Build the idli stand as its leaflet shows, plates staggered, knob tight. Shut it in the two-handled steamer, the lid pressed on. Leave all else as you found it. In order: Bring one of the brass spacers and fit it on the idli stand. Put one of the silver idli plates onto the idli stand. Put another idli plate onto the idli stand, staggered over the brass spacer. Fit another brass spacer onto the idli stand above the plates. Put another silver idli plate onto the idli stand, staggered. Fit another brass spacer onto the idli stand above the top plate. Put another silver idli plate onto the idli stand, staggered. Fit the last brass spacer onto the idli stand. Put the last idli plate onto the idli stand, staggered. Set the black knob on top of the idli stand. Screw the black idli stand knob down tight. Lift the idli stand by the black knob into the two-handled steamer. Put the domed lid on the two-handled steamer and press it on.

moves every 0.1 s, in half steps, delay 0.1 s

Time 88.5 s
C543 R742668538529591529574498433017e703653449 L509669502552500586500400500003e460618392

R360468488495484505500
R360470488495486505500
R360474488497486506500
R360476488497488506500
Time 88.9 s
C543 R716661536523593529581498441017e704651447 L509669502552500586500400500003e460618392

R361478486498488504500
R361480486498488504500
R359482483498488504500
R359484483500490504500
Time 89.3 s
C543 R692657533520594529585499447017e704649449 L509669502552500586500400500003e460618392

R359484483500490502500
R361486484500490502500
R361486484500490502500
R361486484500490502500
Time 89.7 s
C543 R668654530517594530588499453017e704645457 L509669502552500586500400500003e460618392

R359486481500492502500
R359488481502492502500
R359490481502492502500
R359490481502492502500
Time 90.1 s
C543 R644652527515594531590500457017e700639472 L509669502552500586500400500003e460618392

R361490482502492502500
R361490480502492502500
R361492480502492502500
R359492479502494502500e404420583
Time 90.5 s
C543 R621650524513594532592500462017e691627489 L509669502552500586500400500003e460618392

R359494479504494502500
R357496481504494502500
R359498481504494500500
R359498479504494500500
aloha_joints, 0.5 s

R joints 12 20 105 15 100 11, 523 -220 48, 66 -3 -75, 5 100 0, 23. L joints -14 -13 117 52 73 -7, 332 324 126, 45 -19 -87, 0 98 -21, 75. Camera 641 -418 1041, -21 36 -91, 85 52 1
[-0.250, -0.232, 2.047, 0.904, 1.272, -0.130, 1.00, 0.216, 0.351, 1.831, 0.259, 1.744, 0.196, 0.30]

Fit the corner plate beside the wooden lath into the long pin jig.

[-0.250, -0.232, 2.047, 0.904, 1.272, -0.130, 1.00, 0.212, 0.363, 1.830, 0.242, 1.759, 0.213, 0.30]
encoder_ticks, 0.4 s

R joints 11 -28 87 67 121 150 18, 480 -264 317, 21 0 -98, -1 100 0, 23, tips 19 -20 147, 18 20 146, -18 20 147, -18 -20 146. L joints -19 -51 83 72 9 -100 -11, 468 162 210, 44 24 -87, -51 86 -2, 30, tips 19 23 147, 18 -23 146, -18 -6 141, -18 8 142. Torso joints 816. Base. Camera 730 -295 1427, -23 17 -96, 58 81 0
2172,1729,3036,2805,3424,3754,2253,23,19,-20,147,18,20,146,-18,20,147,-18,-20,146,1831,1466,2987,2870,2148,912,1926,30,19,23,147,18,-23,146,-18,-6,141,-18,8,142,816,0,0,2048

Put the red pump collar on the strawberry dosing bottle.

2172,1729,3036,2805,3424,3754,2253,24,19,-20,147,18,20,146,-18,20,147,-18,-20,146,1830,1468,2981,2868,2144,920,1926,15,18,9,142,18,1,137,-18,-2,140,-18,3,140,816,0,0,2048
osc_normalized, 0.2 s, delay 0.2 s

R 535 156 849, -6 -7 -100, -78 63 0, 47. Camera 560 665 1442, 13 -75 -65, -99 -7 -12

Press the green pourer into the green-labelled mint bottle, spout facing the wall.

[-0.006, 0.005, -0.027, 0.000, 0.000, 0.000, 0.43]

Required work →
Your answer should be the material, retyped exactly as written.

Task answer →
Build the idli stand as its leaflet shows, plates staggered, knob tight. Shut it in the two-handled steamer, the lid pressed on. Leave all else as you found it. In order: Bring one of the brass spacers and fit it on the idli stand. Put one of the silver idli plates onto the idli stand. Put another idli plate onto the idli stand, staggered over the brass spacer. Fit another brass spacer onto the idli stand above the plates. Put another silver idli plate onto the idli stand, staggered. Fit another brass spacer onto the idli stand above the top plate. Put another silver idli plate onto the idli stand, staggered. Fit the last brass spacer onto the idli stand. Put the last idli plate onto the idli stand, staggered. Set the black knob on top of the idli stand. Screw the black idli stand knob down tight. Lift the idli stand by the black knob into the two-handled steamer. Put the domed lid on the two-handled steamer and press it on.

moves every 0.1 s, in half steps, delay 0.1 s

Time 88.5 s
C543 R742668538529591529574498433017e703653449 L509669502552500586500400500003e460618392

R360468488495484505500
R360470488495486505500
R360474488497486506500
R360476488497488506500
Time 88.9 s
C543 R716661536523593529581498441017e704651447 L509669502552500586500400500003e460618392

R361478486498488504500
R361480486498488504500
R359482483498488504500
R359484483500490504500
Time 89.3 s
C543 R692657533520594529585499447017e704649449 L509669502552500586500400500003e460618392

R359484483500490502500
R361486484500490502500
R361486484500490502500
R361486484500490502500
Time 89.7 s
C543 R668654530517594530588499453017e704645457 L509669502552500586500400500003e460618392

R359486481500492502500
R359488481502492502500
R359490481502492502500
R359490481502492502500
Time 90.1 s
C543 R644652527515594531590500457017e700639472 L509669502552500586500400500003e460618392

R361490482502492502500
R361490480502492502500
R361492480502492502500
R359492479502494502500e404420583
Time 90.5 s
C543 R621650524513594532592500462017e691627489 L509669502552500586500400500003e460618392

R359494479504494502500
R357496481504494502500
R359498481504494500500
R359498479504494500500
aloha_joints, 0.5 s

R joints 12 20 105 15 100 11, 523 -220 48, 66 -3 -75, 5 100 0, 23. L joints -14 -13 117 52 73 -7, 332 324 126, 45 -19 -87, 0 98 -21, 75. Camera 641 -418 1041, -21 36 -91, 85 52 1
[-0.250, -0.232, 2.047, 0.904, 1.272, -0.130, 1.00, 0.216, 0.351, 1.831, 0.259, 1.744, 0.196, 0.30]

Fit the corner plate beside the wooden lath into the long pin jig.

[-0.250, -0.232, 2.047, 0.904, 1.272, -0.130, 1.00, 0.212, 0.363, 1.830, 0.242, 1.759, 0.213, 0.30]
encoder_ticks, 0.4 s

R joints 11 -28 87 67 121 150 18, 480 -264 317, 21 0 -98, -1 100 0, 23, tips 19 -20 147, 18 20 146, -18 20 147, -18 -20 146. L joints -19 -51 83 72 9 -100 -11, 468 162 210, 44 24 -87, -51 86 -2, 30, tips 19 23 147, 18 -23 146, -18 -6 141, -18 8 142. Torso joints 816. Base. Camera 730 -295 1427, -23 17 -96, 58 81 0
2172,1729,3036,2805,3424,3754,2253,23,19,-20,147,18,20,146,-18,20,147,-18,-20,146,1831,1466,2987,2870,2148,912,1926,30,19,23,147,18,-23,146,-18,-6,141,-18,8,142,816,0,0,2048

Put the red pump collar on the strawberry dosing bottle.

2172,1729,3036,2805,3424,3754,2253,24,19,-20,147,18,20,146,-18,20,147,-18,-20,146,1830,1468,2981,2868,2144,920,1926,15,18,9,142,18,1,137,-18,-2,140,-18,3,140,816,0,0,2048
osc_normalized, 0.2 s, delay 0.2 s

R 535 156 849, -6 -7 -100, -78 63 0, 47. Camera 560 665 1442, 13 -75 -65, -99 -7 -12

Press the green pourer into the green-labelled mint bottle, spout facing the wall.

[-0.006, 0.005, -0.027, 0.000, 0.000, 0.000, 0.43]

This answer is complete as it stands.